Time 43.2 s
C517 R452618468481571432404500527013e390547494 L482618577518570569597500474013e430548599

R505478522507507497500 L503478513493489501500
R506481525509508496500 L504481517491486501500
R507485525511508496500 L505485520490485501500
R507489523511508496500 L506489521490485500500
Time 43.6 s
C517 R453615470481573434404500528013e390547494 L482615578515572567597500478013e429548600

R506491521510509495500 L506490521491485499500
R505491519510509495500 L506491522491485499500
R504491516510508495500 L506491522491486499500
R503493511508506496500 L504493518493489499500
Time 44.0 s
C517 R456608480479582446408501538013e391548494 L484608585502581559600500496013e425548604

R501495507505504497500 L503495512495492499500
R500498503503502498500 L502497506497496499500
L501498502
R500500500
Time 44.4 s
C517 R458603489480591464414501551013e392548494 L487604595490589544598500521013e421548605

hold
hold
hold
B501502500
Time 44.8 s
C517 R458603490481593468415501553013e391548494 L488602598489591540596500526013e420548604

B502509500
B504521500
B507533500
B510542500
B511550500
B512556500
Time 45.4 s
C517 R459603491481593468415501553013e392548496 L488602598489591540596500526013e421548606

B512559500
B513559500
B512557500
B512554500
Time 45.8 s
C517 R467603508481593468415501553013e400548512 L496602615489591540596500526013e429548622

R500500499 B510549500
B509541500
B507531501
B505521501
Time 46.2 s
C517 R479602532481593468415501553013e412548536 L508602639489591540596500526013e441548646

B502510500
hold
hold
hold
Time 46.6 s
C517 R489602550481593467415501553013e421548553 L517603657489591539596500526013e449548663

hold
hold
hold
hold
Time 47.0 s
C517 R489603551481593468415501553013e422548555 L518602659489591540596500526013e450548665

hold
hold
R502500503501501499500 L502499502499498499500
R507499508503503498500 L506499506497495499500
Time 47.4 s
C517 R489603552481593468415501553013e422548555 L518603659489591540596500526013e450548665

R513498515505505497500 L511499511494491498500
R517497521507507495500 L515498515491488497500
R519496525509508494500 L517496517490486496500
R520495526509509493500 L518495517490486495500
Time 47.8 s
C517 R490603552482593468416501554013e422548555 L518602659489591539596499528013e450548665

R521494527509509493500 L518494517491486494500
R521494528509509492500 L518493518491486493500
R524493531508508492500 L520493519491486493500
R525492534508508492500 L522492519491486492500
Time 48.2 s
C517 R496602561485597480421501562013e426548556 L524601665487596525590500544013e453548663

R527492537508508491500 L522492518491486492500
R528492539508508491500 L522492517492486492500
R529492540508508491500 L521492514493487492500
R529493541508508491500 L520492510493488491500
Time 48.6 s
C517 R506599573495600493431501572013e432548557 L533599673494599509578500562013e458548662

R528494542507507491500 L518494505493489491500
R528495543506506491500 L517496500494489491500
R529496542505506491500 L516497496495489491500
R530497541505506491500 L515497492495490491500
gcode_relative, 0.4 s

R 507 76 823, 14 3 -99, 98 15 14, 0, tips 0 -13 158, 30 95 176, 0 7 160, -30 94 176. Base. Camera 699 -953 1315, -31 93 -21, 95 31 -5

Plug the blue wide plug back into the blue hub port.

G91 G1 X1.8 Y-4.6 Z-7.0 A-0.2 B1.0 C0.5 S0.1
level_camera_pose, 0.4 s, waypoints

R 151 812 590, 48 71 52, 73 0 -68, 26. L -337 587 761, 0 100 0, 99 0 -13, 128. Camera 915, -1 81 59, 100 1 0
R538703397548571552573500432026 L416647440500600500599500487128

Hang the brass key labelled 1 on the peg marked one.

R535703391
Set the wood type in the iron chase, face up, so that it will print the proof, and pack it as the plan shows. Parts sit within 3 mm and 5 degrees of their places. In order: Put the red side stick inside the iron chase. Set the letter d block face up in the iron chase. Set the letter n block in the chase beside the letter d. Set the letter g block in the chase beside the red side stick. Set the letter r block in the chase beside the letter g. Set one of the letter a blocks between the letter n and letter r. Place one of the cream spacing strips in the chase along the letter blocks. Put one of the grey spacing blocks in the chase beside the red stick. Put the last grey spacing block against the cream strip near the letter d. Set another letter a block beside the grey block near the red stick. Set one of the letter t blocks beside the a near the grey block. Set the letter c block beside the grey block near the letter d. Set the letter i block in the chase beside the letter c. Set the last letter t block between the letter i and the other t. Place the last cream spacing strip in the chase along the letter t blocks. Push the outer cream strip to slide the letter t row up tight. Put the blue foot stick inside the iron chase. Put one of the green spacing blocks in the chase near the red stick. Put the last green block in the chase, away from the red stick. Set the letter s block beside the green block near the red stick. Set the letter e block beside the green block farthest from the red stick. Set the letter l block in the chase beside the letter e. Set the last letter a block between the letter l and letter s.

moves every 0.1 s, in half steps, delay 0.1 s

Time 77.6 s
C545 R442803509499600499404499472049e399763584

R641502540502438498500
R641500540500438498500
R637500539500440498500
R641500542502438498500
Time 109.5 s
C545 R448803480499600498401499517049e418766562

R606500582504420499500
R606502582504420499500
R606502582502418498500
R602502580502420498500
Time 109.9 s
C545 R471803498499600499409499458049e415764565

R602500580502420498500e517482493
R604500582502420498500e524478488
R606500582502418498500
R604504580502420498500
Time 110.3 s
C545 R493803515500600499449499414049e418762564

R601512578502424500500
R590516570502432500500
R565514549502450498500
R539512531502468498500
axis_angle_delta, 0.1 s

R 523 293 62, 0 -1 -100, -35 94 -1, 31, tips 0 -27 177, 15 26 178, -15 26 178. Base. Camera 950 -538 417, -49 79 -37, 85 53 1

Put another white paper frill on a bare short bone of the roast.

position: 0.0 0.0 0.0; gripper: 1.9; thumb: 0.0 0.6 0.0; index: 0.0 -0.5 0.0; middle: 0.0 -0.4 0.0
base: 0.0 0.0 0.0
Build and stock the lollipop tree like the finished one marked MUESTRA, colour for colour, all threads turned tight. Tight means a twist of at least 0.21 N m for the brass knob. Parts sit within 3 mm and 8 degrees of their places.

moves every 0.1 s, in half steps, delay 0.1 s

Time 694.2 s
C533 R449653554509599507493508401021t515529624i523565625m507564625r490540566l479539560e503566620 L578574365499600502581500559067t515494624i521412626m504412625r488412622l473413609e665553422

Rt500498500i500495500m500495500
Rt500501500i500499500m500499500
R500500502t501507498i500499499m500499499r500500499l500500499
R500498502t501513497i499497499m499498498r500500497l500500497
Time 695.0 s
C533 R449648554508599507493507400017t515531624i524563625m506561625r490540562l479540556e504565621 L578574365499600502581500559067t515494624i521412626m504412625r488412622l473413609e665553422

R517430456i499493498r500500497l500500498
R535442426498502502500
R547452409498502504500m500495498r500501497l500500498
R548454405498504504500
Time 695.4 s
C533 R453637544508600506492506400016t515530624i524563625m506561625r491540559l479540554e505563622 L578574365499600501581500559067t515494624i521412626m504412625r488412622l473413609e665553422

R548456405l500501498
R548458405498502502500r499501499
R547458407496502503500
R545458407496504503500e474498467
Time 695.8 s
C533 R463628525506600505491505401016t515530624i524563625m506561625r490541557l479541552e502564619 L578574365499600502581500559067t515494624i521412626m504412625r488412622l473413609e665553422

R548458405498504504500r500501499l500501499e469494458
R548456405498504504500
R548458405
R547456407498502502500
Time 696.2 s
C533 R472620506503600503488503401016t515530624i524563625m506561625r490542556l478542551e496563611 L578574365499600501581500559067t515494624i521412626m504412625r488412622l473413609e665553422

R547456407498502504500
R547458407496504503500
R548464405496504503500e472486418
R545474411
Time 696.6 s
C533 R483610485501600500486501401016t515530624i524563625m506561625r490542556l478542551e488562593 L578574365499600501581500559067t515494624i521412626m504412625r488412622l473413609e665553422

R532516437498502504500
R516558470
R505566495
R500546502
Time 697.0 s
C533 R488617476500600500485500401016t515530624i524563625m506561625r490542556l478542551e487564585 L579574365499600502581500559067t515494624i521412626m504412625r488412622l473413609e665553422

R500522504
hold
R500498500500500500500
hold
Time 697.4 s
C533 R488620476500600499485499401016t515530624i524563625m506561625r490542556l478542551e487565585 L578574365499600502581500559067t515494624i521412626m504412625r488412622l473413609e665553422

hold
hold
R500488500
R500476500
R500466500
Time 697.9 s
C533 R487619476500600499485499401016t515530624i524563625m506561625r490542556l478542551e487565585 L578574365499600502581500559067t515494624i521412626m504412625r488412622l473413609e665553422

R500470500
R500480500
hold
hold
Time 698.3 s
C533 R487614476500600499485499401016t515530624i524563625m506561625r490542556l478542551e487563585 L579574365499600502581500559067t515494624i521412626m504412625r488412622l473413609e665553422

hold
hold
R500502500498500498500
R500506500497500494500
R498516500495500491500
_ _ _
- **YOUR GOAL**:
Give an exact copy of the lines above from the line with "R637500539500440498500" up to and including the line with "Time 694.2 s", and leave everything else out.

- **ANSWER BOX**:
R637500539500440498500
R641500542502438498500
Time 109.5 s
C545 R448803480499600498401499517049e418766562

R606500582504420499500
R606502582504420499500
R606502582502418498500
R602502580502420498500
Time 109.9 s
C545 R471803498499600499409499458049e415764565

R602500580502420498500e517482493
R604500582502420498500e524478488
R606500582502418498500
R604504580502420498500
Time 110.3 s
C545 R493803515500600499449499414049e418762564

R601512578502424500500
R590516570502432500500
R565514549502450498500
R539512531502468498500
axis_angle_delta, 0.1 s

R 523 293 62, 0 -1 -100, -35 94 -1, 31, tips 0 -27 177, 15 26 178, -15 26 178. Base. Camera 950 -538 417, -49 79 -37, 85 53 1

Put another white paper frill on a bare short bone of the roast.

position: 0.0 0.0 0.0; gripper: 1.9; thumb: 0.0 0.6 0.0; index: 0.0 -0.5 0.0; middle: 0.0 -0.4 0.0
base: 0.0 0.0 0.0
Build and stock the lollipop tree like the finished one marked MUESTRA, colour for colour, all threads turned tight. Tight means a twist of at least 0.21 N m for the brass knob. Parts sit within 3 mm and 8 degrees of their places.

moves every 0.1 s, in half steps, delay 0.1 s

Time 694.2 s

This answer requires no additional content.